Timely peer reviewed paper - more support for IDvolution
Andy McIntosh’s Peer-Reviewed ID Paper–Note the Editor’s Note!
“Information and Entropy—Top-Down or Bottom-Up Development in Living Systems?” International Journal of Design & Nature and Ecodynamics 4(4) (2009): 351-385
Abstract: This paper deals with the fundamental and challenging
question of the ultimate origin of genetic information from a
thermodynamic perspective. The theory of evolution postulates that
random mutations and natural selection can increase genetic information
over successive generations. It is often argued from an evolutionary
perspective that this does not violate the second law of thermodynamics
because it is proposed that the entropy of a non-isolated system could
reduce due to energy input from an outside source, especially the sun
when considering the earth as a biotic system. By this it is proposed
that a particular system can become organised at the expense of an
increase in entropy elsewhere. However, whilst this argument works for
structures such as snowflakes that are formed by natural forces, it does
not work for genetic information because the information system is
composed of machinery which requires precise and non-spontaneous raised
free energy levels – and crystals like snowflakes have zero free energy
as the phase transition occurs. The functional machinery of biological
systems such as DNA, RNA and proteins requires that precise,
non-spontaneous raised free energies be formed in the molecular bonds
which are maintained in a far from equilibrium state. Furthermore,
biological structures contain coded instructions which, as is shown in
this paper, are not defined by the matter and energy of the molecules
carrying this information. Thus, the specified complexity cannot be
created by natural forces even in conditions far from equilibrium.
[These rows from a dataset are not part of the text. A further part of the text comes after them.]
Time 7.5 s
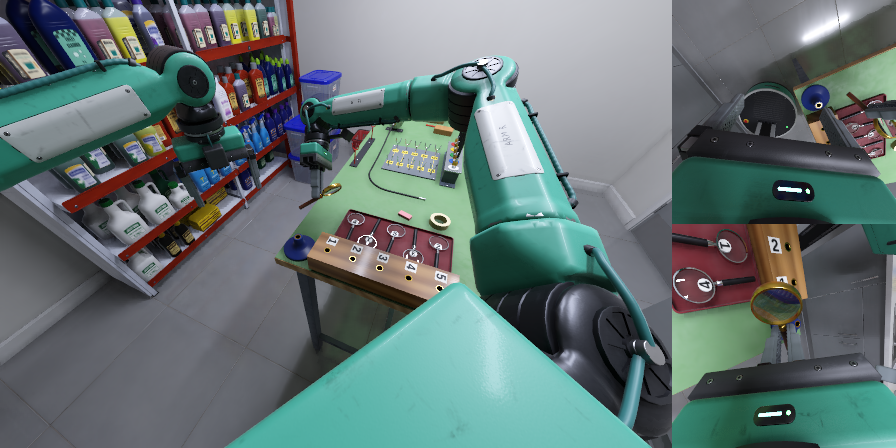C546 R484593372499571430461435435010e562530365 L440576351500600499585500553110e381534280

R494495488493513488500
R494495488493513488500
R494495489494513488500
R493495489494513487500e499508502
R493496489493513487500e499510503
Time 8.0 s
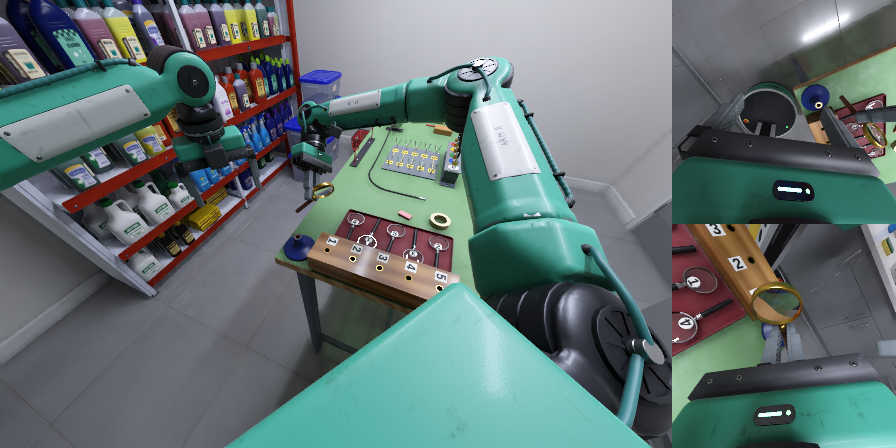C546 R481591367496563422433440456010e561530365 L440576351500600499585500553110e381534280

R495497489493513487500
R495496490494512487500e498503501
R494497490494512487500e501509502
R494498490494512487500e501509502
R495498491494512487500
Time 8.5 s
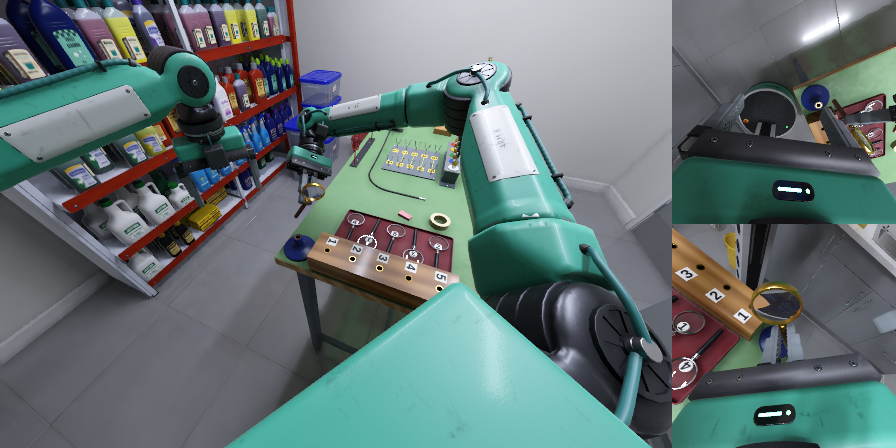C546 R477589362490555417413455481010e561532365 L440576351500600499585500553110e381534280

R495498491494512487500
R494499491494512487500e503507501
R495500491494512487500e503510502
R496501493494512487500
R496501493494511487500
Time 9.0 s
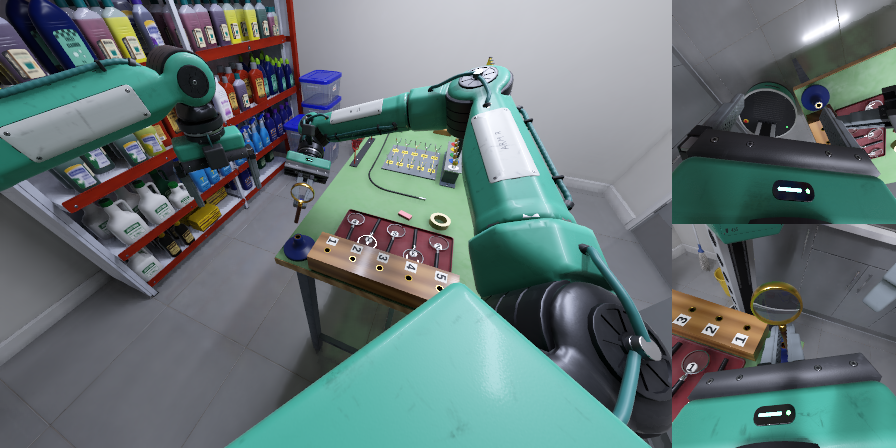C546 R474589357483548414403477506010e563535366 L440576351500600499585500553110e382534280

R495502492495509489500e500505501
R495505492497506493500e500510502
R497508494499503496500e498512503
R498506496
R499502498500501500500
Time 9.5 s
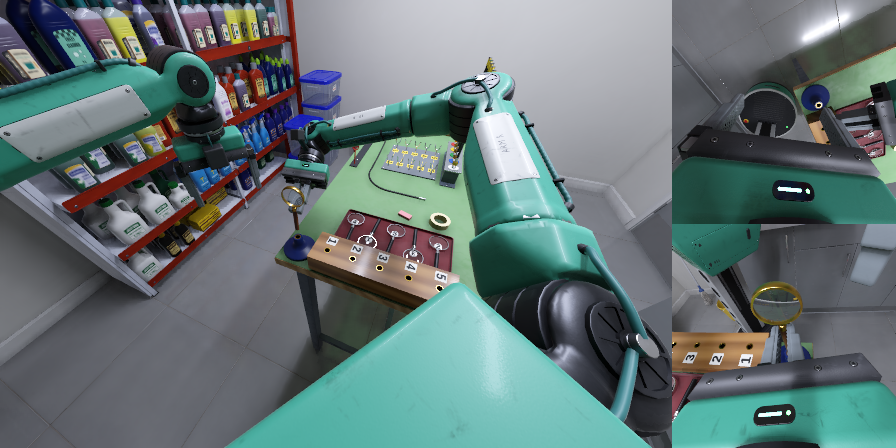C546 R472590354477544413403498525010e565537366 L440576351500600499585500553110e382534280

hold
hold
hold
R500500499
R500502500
The
genetic information needed to code for complex structures like proteins
actually requires information which organises the natural forces
surrounding it and not the other way around – the information is
crucially not defined by the material on which it sits. The information
system locally requires the free energies of the molecular machinery to
be raised in order for the information to be stored. Consequently, the
fundamental laws of thermodynamics show that entropy reduction which
can occur naturally in non-isolated systems is not a sufficient
argument to explain the origin of either biological machinery or
genetic information that is inextricably intertwined with it. This
paper highlights the distinctive and non-material nature of information
and its relationship with matter, energy and natural forces. It is
proposed in conclusion that it is the non-material information
(transcendent to the matter and energy) that is actually itself
constraining the local thermodynamics to be in ordered disequilibrium
and with specified raised free energy levels necessary for the
molecular and cellular machinery to operate.